Delia glanced fretfully over her shoulder at her desk. She never left it that messy—and she never left before ferreting out a misbalance. It would drive her crazy all night. “Shouldn’t we call Mr. Lloyd? Or at least leave a note?”
“I’ll tell him.”
The door swung open just before they got there, and Delia came up short when her foot landed hard on the toe of a sharply polished shoe. Strong hands latched onto her waist before the top of her head could clip a man’s chin. She came to an abrupt stop and found herself staring at a familiar tie and a well-shaped Adam’s apple. Her heart lodged in her throat. Oh, God. “Mr. Lloyd!”
“Whoa,” he said. “Where’s the fire?”
Burning inside her chest. Delia felt a twinge of panic. Why couldn’t she have fended off Rob for five more seconds? Just five teeny seconds would have saved her from this…this embarrassment. For heaven’s sake, she’d nearly mowed her boss down. She did everything she could to make herself seem professional, efficient, and indispensable to the man, and here she was scuffing up his shiny loafer—caught as she tried to sneak out.
The shoe was the easiest problem to fix. “Your shoe.”
She immediately started to bend down. To do what, she didn’t know. Spit-shine it? His hands tightened, though, and her spine snapped straight.
“I’m so sorry,” she said. “I didn’t see you there.”
“That’s obvious,” he said.
For a second, neither of them moved. They stayed together, only inches apart, in a near embrace. Delia had to remind herself to breathe. She inhaled shakily, and his tangy aftershave filled her senses. His big hands nearly spanned her waist, and the heat radiating through her thin, silk blouse branded her.
She’d thought she’d felt warm before.
His touch had her smoking.
The moment was swiftly gone. A glance from her to Rob had the expression on Jackson’s face going hard. Delia sucked in her breath when he lifted her off his foot and set her away from him. She teetered, though, and latched onto his forearms for balance. The strength hidden by his suit jacket stunned her, and she looked up quickly. She could have sworn she saw a muscle flinch in his firm jaw.
“You two going somewhere?” he asked.
Flames colored her cheekbones and, for the first time all day, the fever wasn’t to blame. Meekly, she shuffled backwards. His disturbing touch dropped. The way he was looking at her made her uneasy. His lips were flat in displeasure. His jaw was tight, and his eyes were…flinty. There was no other way to describe it.

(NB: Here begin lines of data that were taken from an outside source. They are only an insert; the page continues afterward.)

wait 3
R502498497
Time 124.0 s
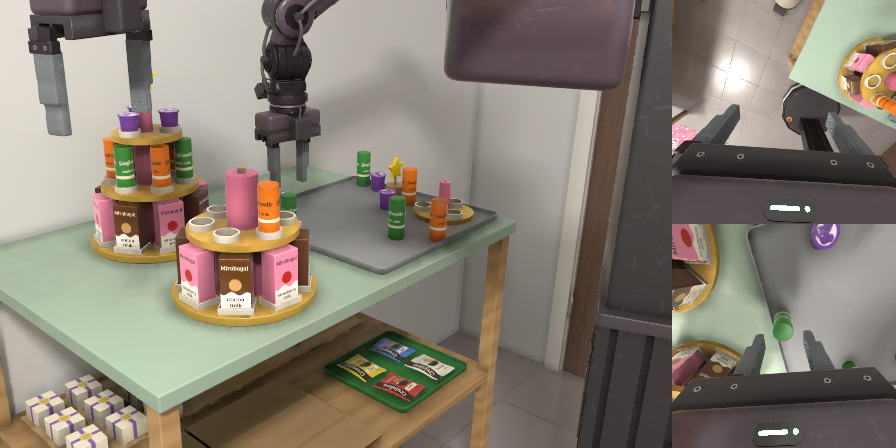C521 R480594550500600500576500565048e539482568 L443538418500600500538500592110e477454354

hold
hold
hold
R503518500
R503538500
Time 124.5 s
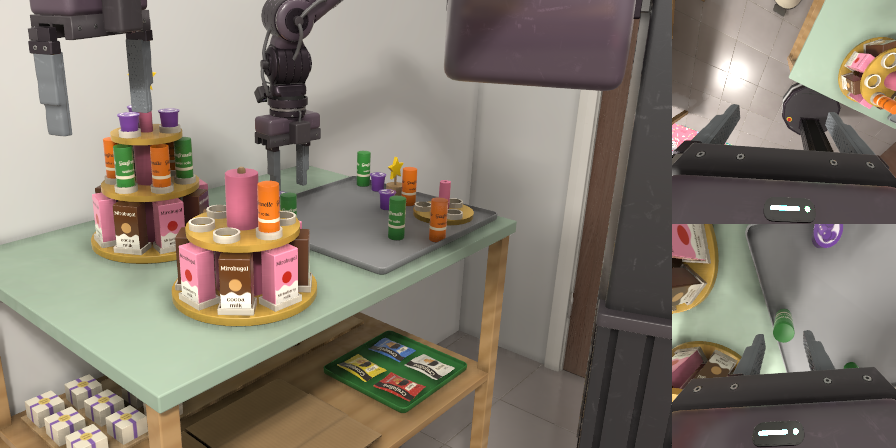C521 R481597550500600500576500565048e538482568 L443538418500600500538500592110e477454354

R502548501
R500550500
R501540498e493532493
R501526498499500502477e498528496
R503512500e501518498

Rob looked at Jackson for a long moment. Then his arm smoothly re-encircled her shoulders. Protectively. Almost possessively. “Ease up, Jack.”

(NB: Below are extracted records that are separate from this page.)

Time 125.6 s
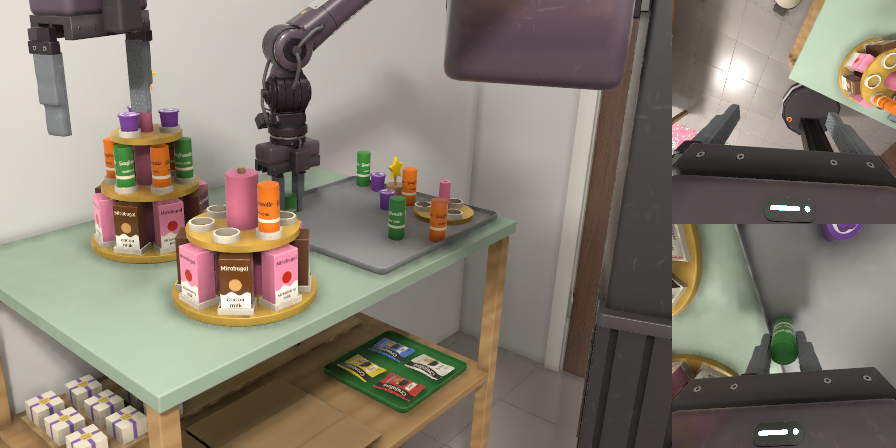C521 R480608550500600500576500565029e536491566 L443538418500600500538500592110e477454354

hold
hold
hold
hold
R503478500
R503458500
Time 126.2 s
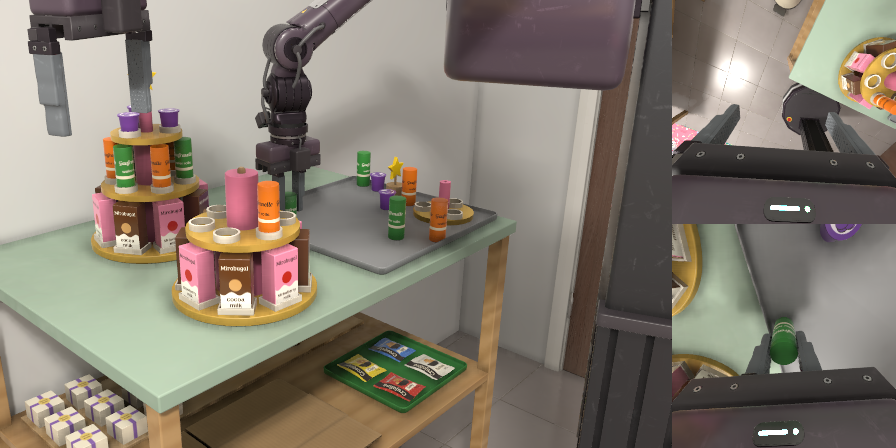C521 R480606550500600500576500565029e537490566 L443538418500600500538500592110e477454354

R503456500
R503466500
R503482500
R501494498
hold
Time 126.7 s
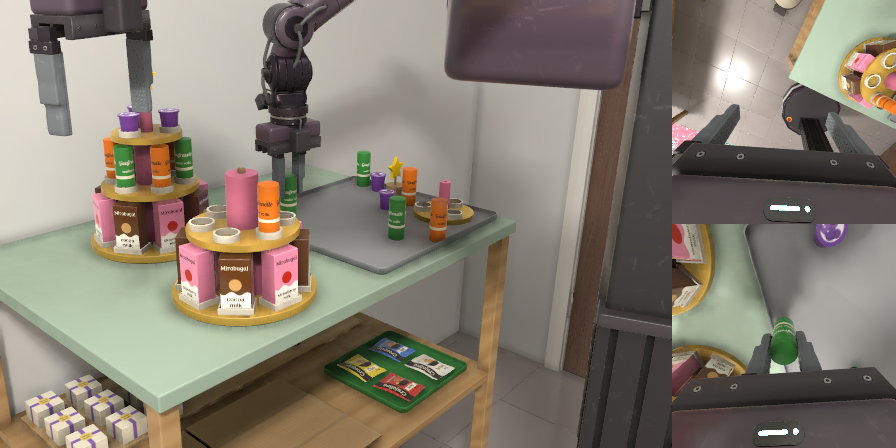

Her boss’s demeanor went so icy, even Delia could feel it slicing through the shimmering haze of her fever. What in the world? She was too intimidated to look at him straight out, but she glanced at him through the curtain of her lashes. Understanding hit her like a lightning bolt.
Oh, dear Lord! Not only did he think two of his employees were cutting out on the day before a bid; he thought they were heading out for a quickie! She felt faint and reached out for the door handle. This couldn’t be happening. She needed this job!
“Delia’s feeling under the weather,” Rob said smiling, oblivious to the undercurrents. “I’m taking her home to bed.”
Jackson’s dark eyes narrowed, and Delia wished the ground would open up and take her. Why? Why had Rob felt inclined to mention her bed? Was he trying to make matters worse?
“Mr. Lloyd,” she said anxiously. “I don’t think you understand.”
“I understand plenty.” His piercing gaze swung over to her. “Are you finished with the budget?”
She flinched at the harsh tone.
“Almost,” she said weakly. She knew she shouldn’t have listened to Rob. The trouble-making hottie. She turned on her heel, even though the sudden move made the room spin. “I’ll have it finished by our four o’clock meeting.”